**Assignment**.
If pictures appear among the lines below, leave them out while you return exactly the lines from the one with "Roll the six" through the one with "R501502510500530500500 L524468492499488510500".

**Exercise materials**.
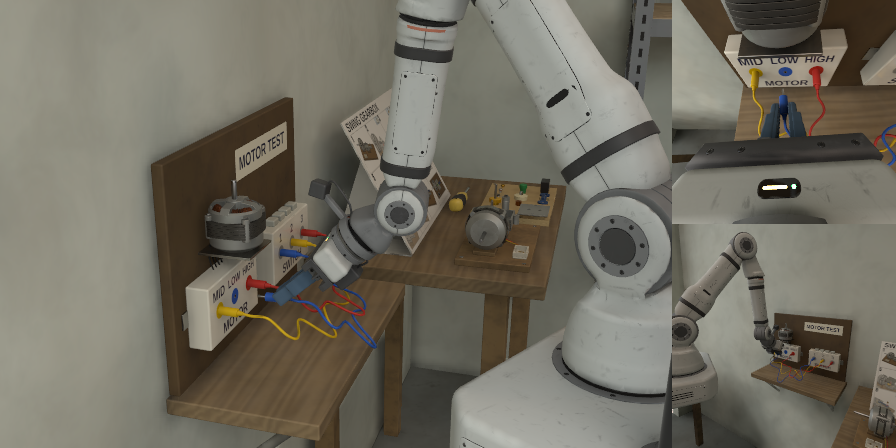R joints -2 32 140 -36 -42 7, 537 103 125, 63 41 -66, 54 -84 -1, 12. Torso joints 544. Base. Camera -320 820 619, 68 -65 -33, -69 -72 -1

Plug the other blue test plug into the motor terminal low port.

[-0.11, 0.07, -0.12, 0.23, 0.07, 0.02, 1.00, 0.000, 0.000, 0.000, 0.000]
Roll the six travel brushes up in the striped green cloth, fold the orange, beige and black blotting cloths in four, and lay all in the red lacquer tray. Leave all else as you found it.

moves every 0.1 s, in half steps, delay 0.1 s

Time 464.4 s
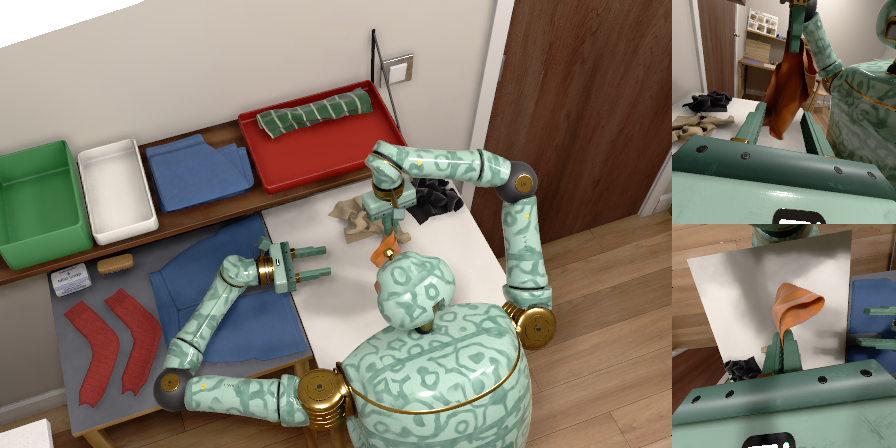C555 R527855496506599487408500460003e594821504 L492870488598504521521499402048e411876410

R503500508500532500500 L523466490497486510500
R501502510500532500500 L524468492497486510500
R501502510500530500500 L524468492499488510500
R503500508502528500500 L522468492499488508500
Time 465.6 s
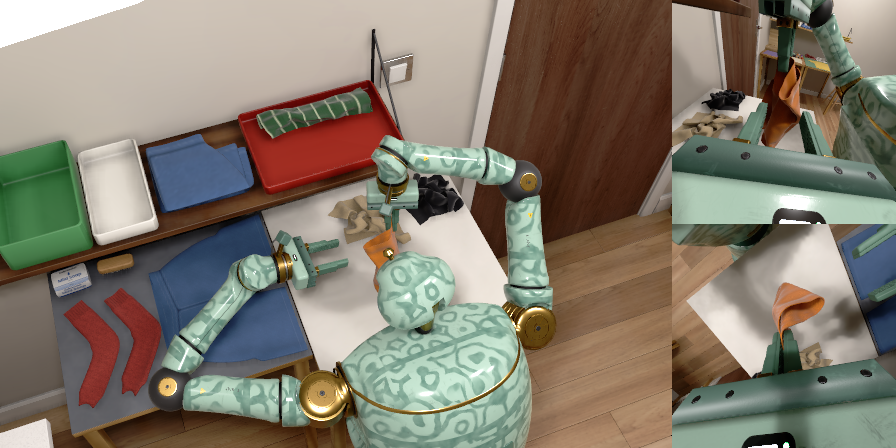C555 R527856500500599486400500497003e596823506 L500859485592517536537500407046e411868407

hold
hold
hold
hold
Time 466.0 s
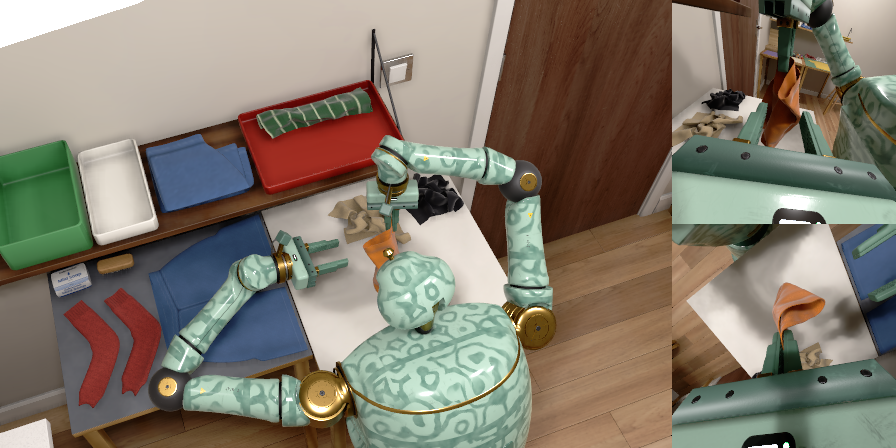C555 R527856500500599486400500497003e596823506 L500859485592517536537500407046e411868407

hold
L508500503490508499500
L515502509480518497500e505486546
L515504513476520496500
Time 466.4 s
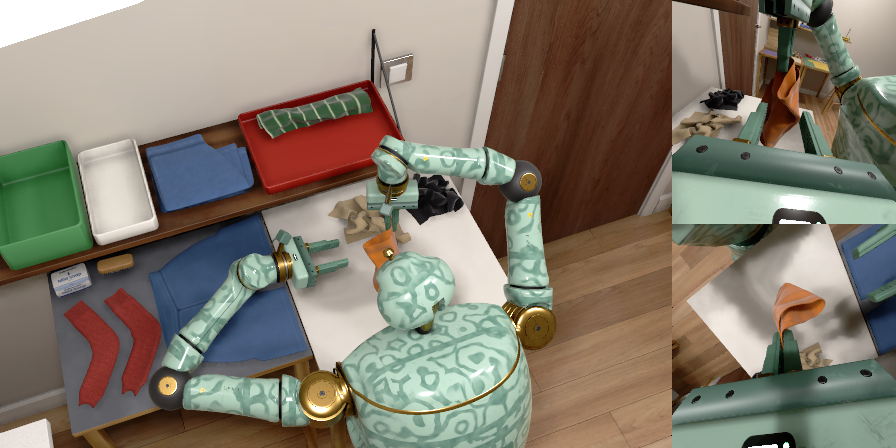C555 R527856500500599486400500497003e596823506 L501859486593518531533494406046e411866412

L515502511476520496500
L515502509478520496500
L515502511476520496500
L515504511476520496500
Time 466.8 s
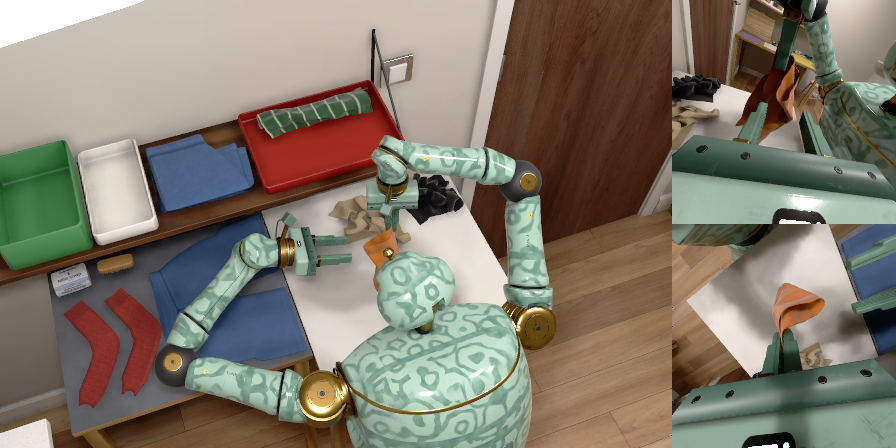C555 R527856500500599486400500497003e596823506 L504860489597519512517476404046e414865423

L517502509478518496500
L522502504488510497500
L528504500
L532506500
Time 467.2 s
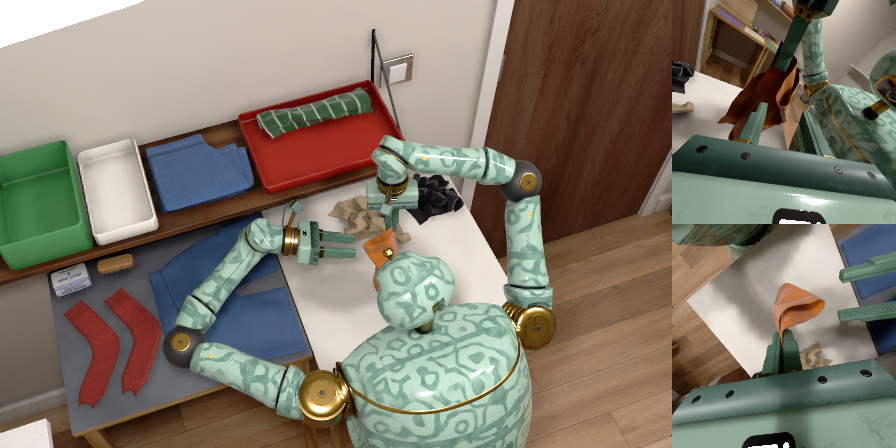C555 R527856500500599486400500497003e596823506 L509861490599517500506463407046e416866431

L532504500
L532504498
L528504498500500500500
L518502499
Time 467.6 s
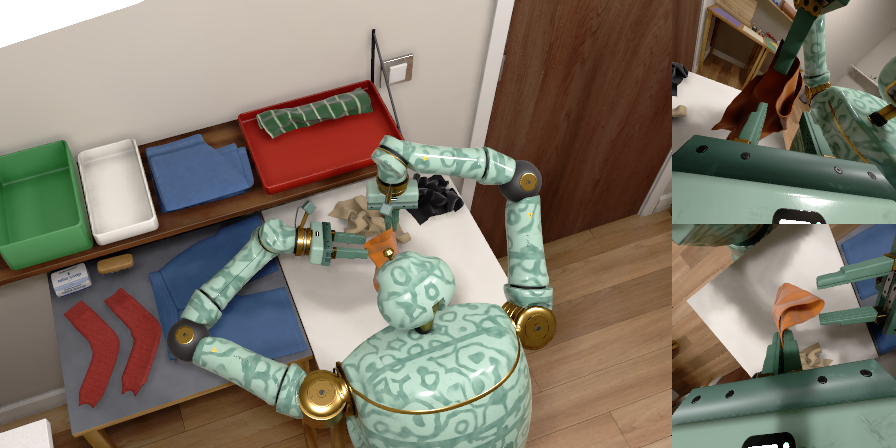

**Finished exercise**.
Roll the six travel brushes up in the striped green cloth, fold the orange, beige and black blotting cloths in four, and lay all in the red lacquer tray. Leave all else as you found it.

moves every 0.1 s, in half steps, delay 0.1 s

Time 464.4 s
C555 R527855496506599487408500460003e594821504 L492870488598504521521499402048e411876410

R503500508500532500500 L523466490497486510500
R501502510500532500500 L524468492497486510500
R501502510500530500500 L524468492499488510500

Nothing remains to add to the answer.